Il post-apocalittico legato al racconto di famiglie vende sempre bene, come dimostrano Bird Box o A Quiet Place. Nel primo, la sopravvivenza di una madre e dei suoi figli richiedeva l’uso di bende sugli occhi. Nel secondo, dipendeva dalla loro capacità di non produrre rumore. In questo film invece tutto dipende da delle grosse corde ancestrali…
La nuova pellicola di Alexandre Aja, uno dei talenti del cinema horror francese, giunto al successo con il film Alta tensione (2003) seguito dal remake di Le colline hanno gli occhi (2006), non mancherà di scuotervi grazie ad un racconto che offre sorprendenti variazioni sul tema della sopravvivenza e delle dinamiche di famiglie disfunzionali. Il film si insinua sullo schermo come una fiaba oscura, avvolgendo il pubblico in un paesaggio forestale di rami contorti, corde lunghissime e pietre muschiose. Vengono citati i fratelli Grimm tanto quanto la Bibbia, mescolando metafore sui cordoni ombelicali e sull’origine del male con una trama drammatica incentrata sulla paura dell’ignoto e un rito di passaggio assai precoce.
Il film racconta di una madre (Halle Berry) che vive in una baita fatiscente in mezzo al nulla con i suoi due figli, Samuel (Anthony B. Jenkins) e Nolan (Percy Daggs IV). Tutti e tre devono rimanere sempre nella propria casa e possono uscire solamente se legati a una corda saldamente fissata alle fondamenta dell’abitazione, altrimenti il Male li può toccare e impadronirsi di loro. Quando il Male cominciò a diffondersi nel mondo, il nonno costruì la casa con un legno benedetto per proteggere la famiglia. Solo la mamma può vedere il male… finché uno dei figli inizia a dubitare.

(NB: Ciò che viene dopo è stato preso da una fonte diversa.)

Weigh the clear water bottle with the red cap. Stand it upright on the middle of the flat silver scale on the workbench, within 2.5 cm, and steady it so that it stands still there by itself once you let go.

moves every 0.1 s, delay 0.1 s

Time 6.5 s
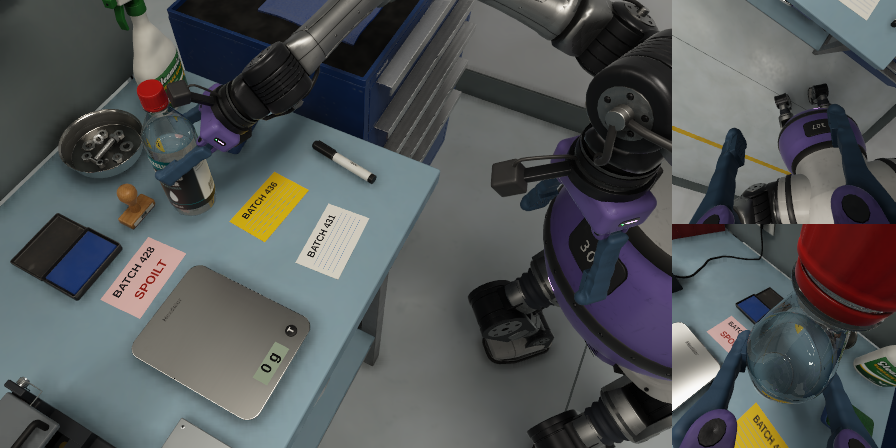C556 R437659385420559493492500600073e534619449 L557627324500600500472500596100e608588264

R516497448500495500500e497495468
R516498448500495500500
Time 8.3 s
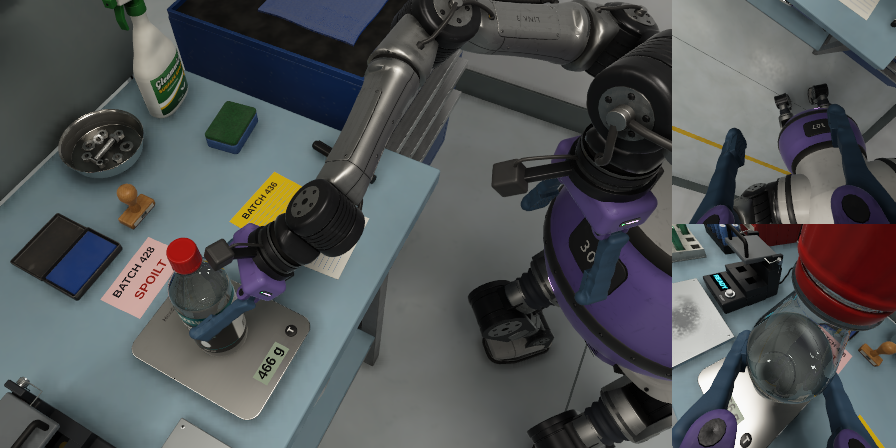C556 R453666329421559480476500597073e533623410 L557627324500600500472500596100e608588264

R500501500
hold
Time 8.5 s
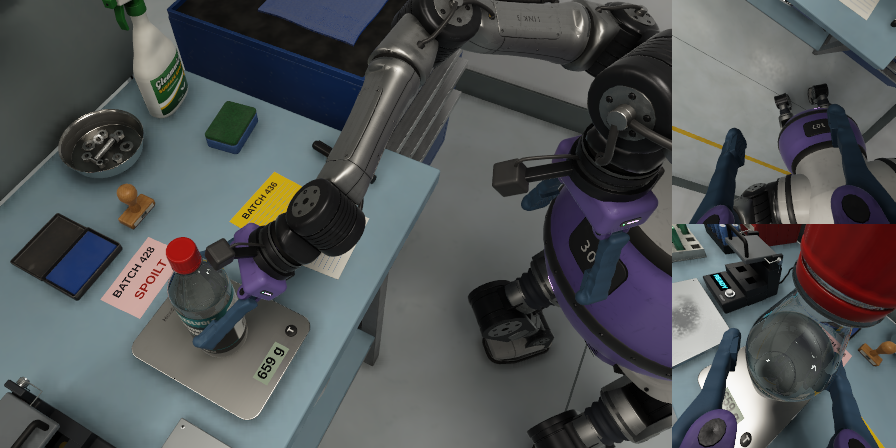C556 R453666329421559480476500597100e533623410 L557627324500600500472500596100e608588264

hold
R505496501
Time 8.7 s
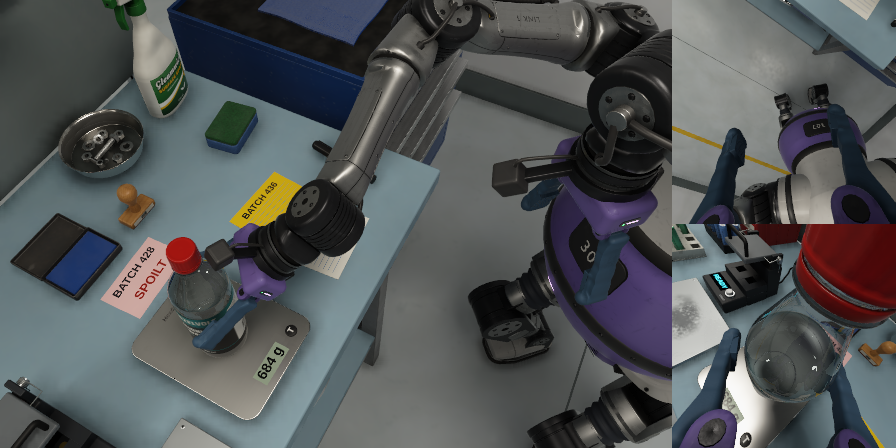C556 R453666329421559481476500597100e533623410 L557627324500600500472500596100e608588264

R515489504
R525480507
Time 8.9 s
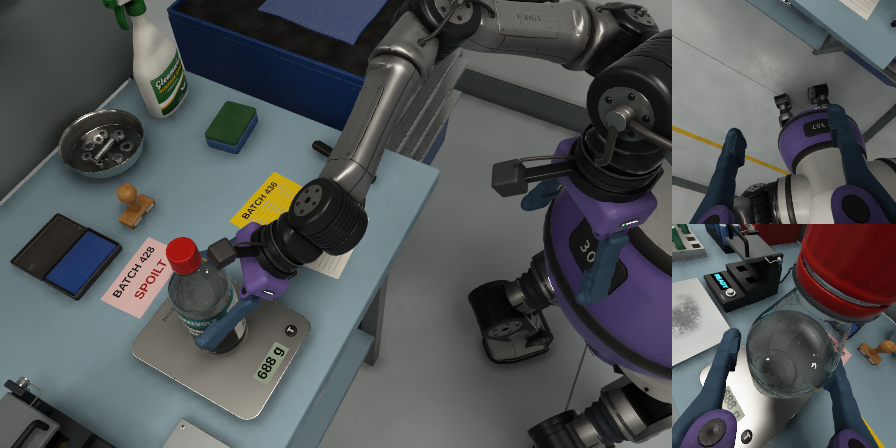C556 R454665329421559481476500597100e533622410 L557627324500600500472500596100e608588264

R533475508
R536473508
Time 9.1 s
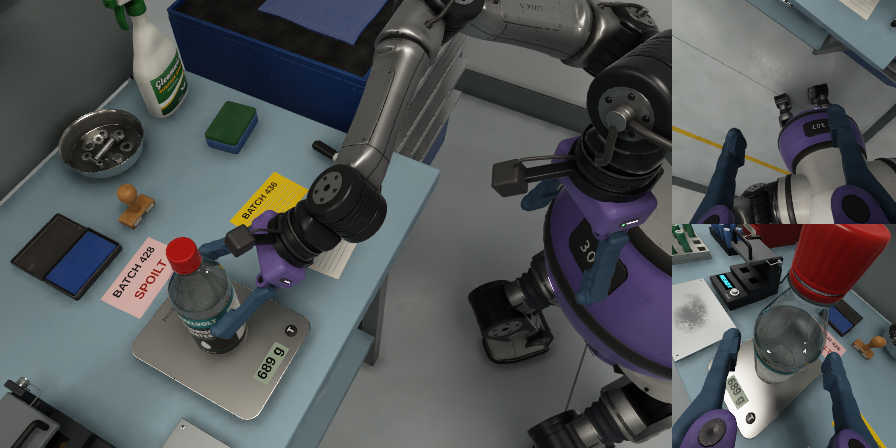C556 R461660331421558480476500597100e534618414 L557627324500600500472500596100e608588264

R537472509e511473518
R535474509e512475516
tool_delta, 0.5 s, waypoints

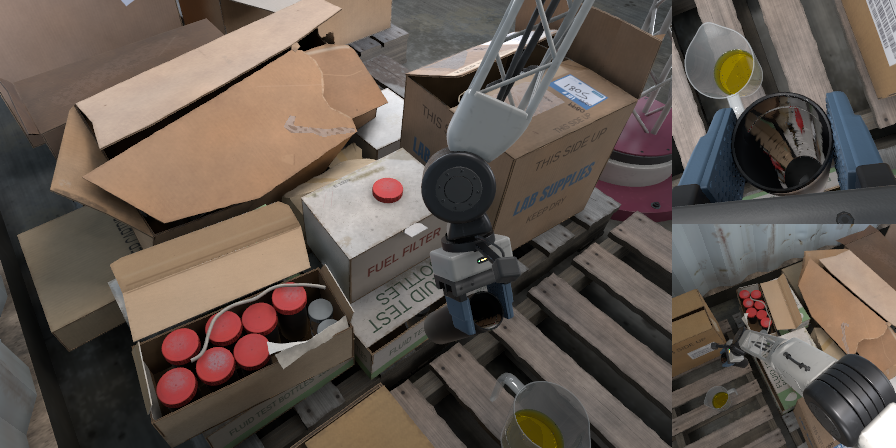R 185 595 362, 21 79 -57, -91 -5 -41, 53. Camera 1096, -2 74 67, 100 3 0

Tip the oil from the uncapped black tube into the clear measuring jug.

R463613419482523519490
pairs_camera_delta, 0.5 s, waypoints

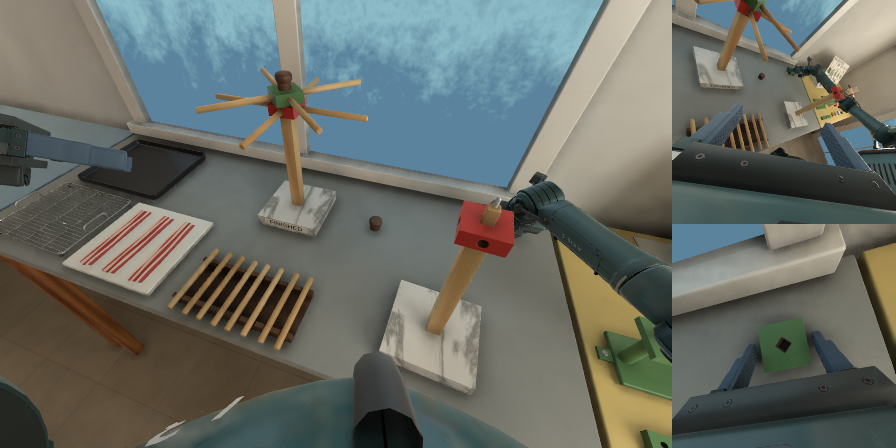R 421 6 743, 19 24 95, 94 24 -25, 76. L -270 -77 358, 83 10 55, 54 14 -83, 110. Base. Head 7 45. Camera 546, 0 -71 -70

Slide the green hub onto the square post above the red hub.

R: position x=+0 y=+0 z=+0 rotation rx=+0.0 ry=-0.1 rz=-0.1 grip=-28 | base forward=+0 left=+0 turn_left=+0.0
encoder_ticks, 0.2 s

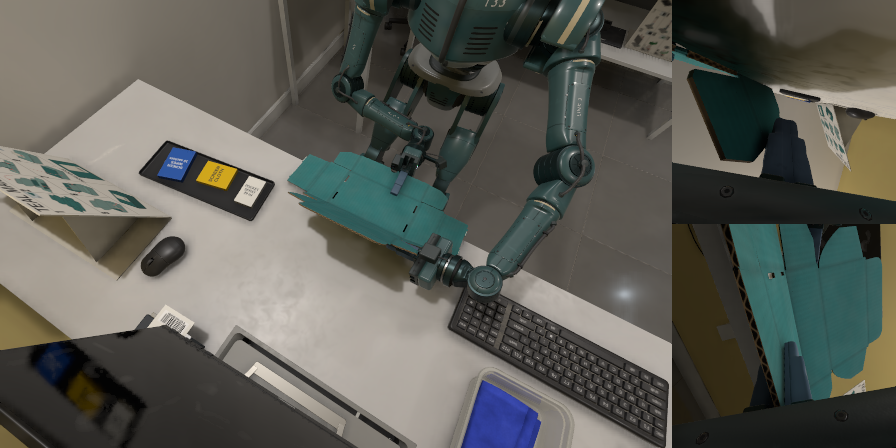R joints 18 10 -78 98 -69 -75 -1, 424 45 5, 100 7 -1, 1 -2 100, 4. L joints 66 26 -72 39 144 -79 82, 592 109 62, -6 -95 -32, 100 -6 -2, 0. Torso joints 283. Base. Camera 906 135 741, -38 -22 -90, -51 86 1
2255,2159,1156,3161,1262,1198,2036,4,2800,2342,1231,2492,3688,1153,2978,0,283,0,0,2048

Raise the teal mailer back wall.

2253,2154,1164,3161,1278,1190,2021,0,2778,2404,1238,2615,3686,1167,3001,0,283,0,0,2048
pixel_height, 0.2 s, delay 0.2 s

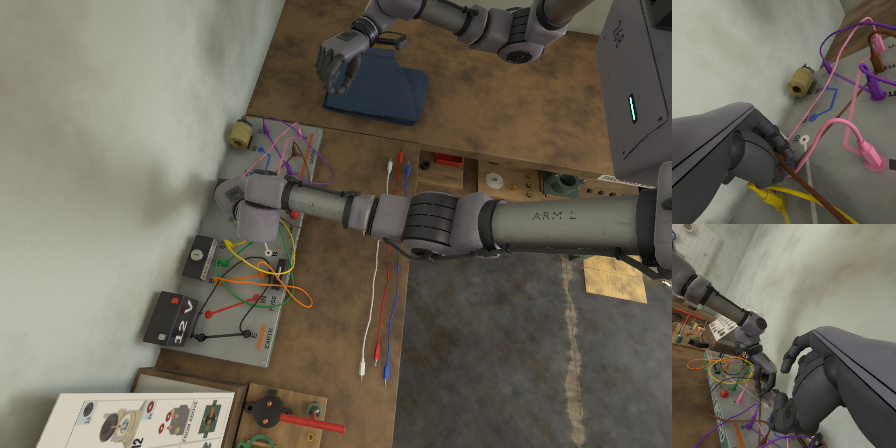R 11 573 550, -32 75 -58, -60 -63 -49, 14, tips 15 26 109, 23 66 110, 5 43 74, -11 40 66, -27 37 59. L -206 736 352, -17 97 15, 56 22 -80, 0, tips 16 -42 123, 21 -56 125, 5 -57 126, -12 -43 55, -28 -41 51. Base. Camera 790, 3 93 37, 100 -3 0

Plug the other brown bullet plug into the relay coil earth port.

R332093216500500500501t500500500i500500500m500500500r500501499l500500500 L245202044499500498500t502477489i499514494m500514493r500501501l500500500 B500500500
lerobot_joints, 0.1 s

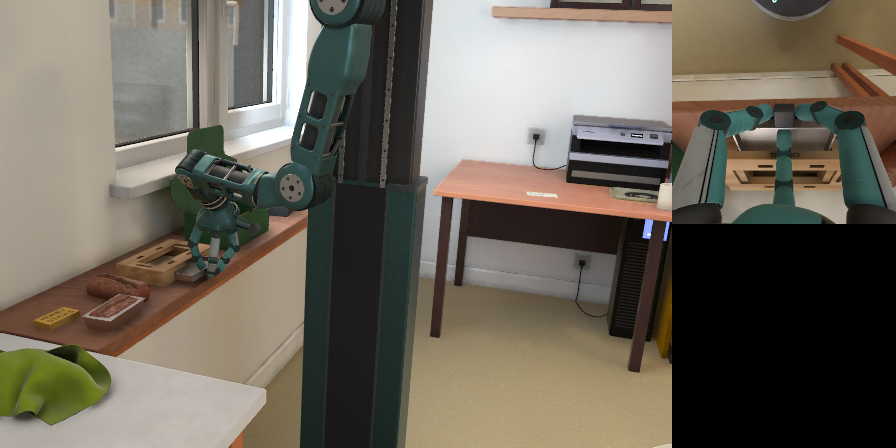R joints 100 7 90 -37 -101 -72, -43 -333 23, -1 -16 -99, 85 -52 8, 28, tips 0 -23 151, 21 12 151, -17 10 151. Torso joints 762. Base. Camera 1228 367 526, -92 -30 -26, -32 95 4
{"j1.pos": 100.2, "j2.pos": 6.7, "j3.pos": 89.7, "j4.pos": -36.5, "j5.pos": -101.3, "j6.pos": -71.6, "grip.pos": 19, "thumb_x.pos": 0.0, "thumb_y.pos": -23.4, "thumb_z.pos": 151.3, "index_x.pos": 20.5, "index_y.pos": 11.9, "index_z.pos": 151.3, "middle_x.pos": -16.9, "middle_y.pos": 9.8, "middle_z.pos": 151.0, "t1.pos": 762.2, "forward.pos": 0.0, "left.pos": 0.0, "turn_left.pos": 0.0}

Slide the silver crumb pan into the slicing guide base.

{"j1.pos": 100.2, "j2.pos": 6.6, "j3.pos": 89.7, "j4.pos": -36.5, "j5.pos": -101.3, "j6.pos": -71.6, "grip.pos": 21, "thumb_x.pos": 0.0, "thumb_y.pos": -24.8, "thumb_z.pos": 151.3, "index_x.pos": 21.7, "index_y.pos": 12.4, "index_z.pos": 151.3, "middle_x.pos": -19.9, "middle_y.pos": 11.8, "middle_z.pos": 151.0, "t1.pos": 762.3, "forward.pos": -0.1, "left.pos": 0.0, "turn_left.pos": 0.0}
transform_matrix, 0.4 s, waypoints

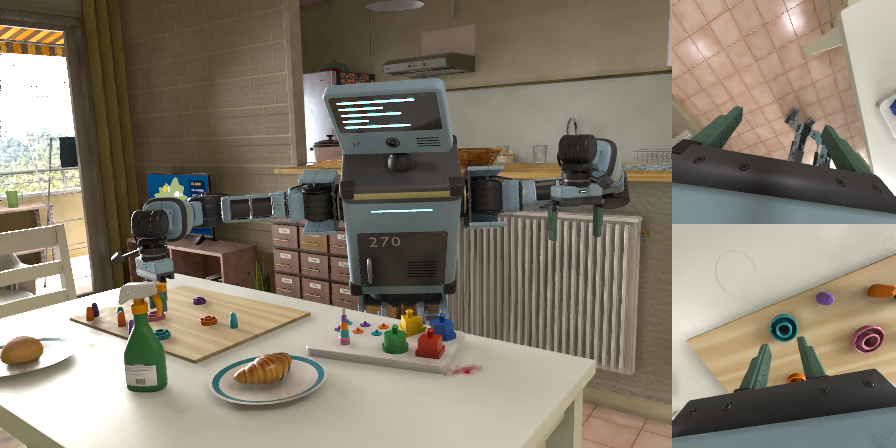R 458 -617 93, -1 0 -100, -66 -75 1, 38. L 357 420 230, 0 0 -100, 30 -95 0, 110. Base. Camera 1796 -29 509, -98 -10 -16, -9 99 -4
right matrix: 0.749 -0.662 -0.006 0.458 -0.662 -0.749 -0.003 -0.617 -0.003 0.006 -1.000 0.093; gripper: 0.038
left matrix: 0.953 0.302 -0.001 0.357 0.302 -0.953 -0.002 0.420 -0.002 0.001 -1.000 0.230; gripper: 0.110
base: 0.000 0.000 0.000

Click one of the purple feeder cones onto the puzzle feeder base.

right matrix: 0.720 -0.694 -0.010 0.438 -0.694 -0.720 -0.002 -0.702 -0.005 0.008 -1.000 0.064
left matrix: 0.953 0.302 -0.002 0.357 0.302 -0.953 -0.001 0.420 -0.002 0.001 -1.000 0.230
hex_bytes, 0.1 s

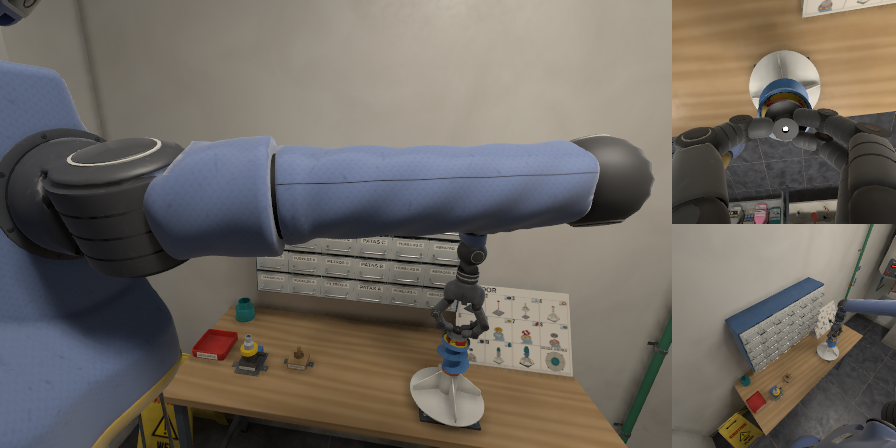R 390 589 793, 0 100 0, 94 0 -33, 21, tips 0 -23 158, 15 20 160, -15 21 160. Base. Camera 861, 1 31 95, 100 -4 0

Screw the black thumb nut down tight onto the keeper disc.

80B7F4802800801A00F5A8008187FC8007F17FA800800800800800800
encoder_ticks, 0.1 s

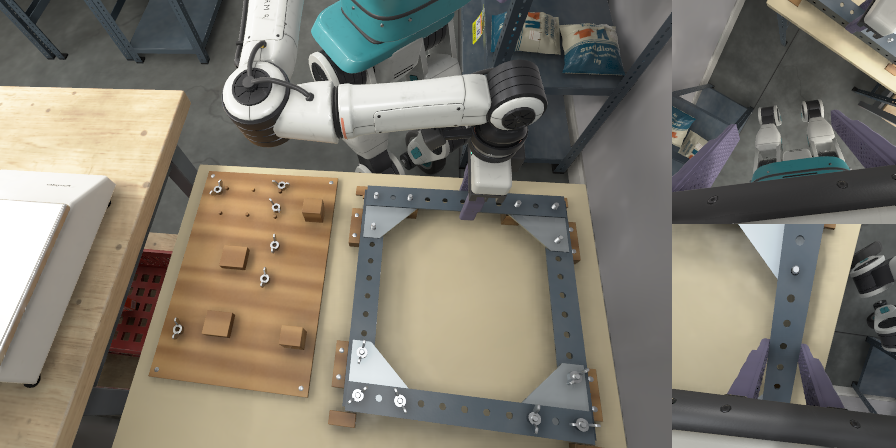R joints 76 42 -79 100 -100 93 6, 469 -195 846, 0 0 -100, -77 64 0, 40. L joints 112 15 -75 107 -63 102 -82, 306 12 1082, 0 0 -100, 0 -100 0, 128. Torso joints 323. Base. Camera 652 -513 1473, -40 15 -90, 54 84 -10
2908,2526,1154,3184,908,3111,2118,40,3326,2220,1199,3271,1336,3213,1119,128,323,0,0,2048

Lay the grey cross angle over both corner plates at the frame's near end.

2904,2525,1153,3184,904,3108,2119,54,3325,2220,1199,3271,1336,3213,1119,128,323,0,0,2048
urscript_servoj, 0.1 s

Alexandre Aja dirige il primo e il secondo atto con la mano sicura di un regista horror di lunga data, enfatizzando l’umore e il ritmo. Mette in risalto gli interni in legno della baita, l’illuminazione naturale, lancia accenni alla vita prima della tragedia che ha scatenato un male amorfo nel mondo. Gradualmente, il regista aumenta la tensione fino al punto di rottura e oltre, stringendo inesorabilmente il cappio figurativo, in particolare lo spettro della fame e gli effetti debilitanti sui corpi e sulle menti dei protagonisti. La performance di Halle Berry riflette perfettamente tutto il pericolo che deriva da questa divisione. I due figli sempre devoti ora non sono più uniti. Con disinvoltura e credibilità l’attrice da vita a una donna allo stesso tempo protettiva e instabile, feroce e intransigente nell’applicazione delle regole, pronta a fare qualsiasi cosa per i suoi cari ma perseguitata da traumi passati con sfumature di religiosità. Lei ha visto il Male in azione. E continua a vedere i riflessi di quello che è successo. Parte del successo di Never let go è che per quasi tutto il film si pensa che la madre sia pazza, poi si comincia a dubitarne, per poi tornare a pensare che lo sia… insomma, il continuo cambio di narrazione lascia sempre bilico su cosa possa essere vero e cosa no, mettendo in costante dubbio le certezze di chi guarda.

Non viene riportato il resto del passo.